Scheduling problems are generally considered to be NP-hard [10]. As there is no algorithm that can solve all scheduling problems efficiently, there exist many different heuristics. These can be classified into static and dynamic algorithms. The main difference is that static algorithms make all decisions before a single task is executed, whereas dynamic algorithms schedule tasks at runtime. Hence, static algorithms have to know all relevant task information beforehand, while dynamic ones do not need full information and are able to adapt their behavior.

2.2 Optimality Criterion

The standard optimization criterion is the makespan, which is the time an application or a set of tasks spends in a system from start to finish. If several applications are scheduled simultaneously, only considering the makespan can lead to stalling one application in favor of the others. Therefore, it is sensible to also evaluate the algorithms regarding fairness.

A criterion that better reflects scheduling decisions for single tasks is the flow time \(F_i\), which is defined as \(F_i = C_i - r_i\), where \(C_i\) is the completion time and \(r_i\) the release time of a task \(t_i\). Generally speaking, \(F_i\) is the time \(t_i\) spends within the system. So, the flow time is able to reflect how long a task is in the system before being executed and combines this with its execution time. As the two objectives efficiency and fairness are fundamentally at odds, Bansal et al. [2] suggest minimizing the \(l_p\)-norm of the flow time \(\left\| F \right\| _{l_p}\) for small values of p. \(\left\| F \right\| _{l_p}\) is defined as follows:

$$\begin{aligned} \left\| F \right\| _{l_p} = \left( \sum _{i} F_i^p \right) ^{\frac{1}{p}}, \end{aligned}$$
(1)

where p is a value chosen by the user.

3 Dynamic Scheduling Algorithms

This section presents the algorithms and the extensions to EMB\(^2\). We selected these algorithms on the basis of their runtime overhead, scheduling decisions have to be made as fast as possible in dynamic systems, their implementation complexity, and their ability to work with limited knowledge about the set of tasks to be executed.

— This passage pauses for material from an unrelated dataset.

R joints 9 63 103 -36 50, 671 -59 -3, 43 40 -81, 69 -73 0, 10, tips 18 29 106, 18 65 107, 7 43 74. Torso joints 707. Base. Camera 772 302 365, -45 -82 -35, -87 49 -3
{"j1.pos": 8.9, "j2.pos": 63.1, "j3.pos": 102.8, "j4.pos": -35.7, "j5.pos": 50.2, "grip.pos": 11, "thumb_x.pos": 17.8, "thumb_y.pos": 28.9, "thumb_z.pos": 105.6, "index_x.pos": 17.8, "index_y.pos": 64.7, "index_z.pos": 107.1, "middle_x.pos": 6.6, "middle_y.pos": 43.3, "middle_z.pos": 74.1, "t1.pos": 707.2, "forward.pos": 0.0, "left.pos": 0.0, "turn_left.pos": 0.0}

These heuristics can be classified into immediate and batch mode. Immediate mode considers tasks in a fixed order, only moving on to the next task after making a scheduling decision. In contrast, batch mode considers tasks out-of-order and so delays task scheduling decisions as long as possible, thereby increasing the pool of potential tasks to choose from.

3.1 Immediate Mode Heuristics

Opportunistic Load Balancing (OLB). [8] estimates the completion time of the irrevocably scheduled tasks as a measure of load on a processing unit \(p_j\). OLB then assigns a task \(t_i\) to the processing unit \(p_j\) that has the earliest completion time for its already assigned tasks.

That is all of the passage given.